Thursday, June 01, 2006

Haditha

Was wondering precisely how many women & children have been killed by US aviators over the past 90 years or so. Even excluding Hiroshima and Nagasaki, the number has got to be staggering. How about naval gunfire. Back in the days of Gunboat Diplomacy, bombardment from the sea was a matter of course, and listening to shells from the New Jersey whistle overhead caused something of an epiphany in many of us.

But when grunts do it, the up close and personal aspect shivers a great many timbers, and that's understandable, but the grunt is the one closest to the fray and most in need of assuring a tactical area of responsibility free from enemy intrusion.

My original comment upon Haditha was to wait and see, but the conservative apologists have prompted another reply from these quarters. Everyone is certainly entitled to their opinion, but we run the risk of falling into the trap set by those liberal lunatic traitors, the trap of condemning without even a scintilla of evidence save for what the mainstream media and anti-American, Armed Forces despising politicians are leaking.

Let them revel in their condemnations. They're going to declare these men to be wrong regardless of what the real story happens to be. They NEED to draw and quarter servicemen as we need to breathe, and there will be no genuine apology when they are proven wrong.
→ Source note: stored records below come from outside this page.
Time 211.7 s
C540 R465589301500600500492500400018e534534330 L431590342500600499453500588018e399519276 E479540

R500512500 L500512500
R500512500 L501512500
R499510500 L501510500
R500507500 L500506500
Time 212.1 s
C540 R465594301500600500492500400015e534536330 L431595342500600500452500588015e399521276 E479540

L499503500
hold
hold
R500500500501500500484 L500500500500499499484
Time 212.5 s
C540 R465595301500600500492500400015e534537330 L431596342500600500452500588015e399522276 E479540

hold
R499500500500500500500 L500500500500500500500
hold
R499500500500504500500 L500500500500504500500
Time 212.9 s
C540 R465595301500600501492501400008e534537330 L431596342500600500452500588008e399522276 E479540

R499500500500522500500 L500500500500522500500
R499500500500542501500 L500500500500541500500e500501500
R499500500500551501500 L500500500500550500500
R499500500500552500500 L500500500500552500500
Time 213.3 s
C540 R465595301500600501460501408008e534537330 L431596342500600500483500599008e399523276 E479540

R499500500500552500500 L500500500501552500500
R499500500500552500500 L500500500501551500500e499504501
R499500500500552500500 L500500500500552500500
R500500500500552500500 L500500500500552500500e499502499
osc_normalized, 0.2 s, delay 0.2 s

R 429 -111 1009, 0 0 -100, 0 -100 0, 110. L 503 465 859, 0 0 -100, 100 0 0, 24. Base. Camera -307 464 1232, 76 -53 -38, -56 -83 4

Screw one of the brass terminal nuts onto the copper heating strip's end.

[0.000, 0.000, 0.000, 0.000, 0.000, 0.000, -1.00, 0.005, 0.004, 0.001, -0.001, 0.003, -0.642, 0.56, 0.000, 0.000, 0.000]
I am here to defend American troops and nothing I've seen has made much sense with regards to an inappropriate use of force, and I'm sure that the Mil-Blogs are having a field day ripping this to shreds.

Bottom Line Time: If it disregards orders, then it is an enemy. Regardless of age or gender. An enemy can be dealt with in two and only two ways. Capture or death.

We've all heard stories regarding the Iraqi terrorists using kids and women as runners, and lots more. Networks of them can be at work at any given location, gathering information and passing it along in real time. We had the same thing in SE Asia, and many have told me of European collaborators during WWII. Regardless of the war, or the year, the solution to this remains the same.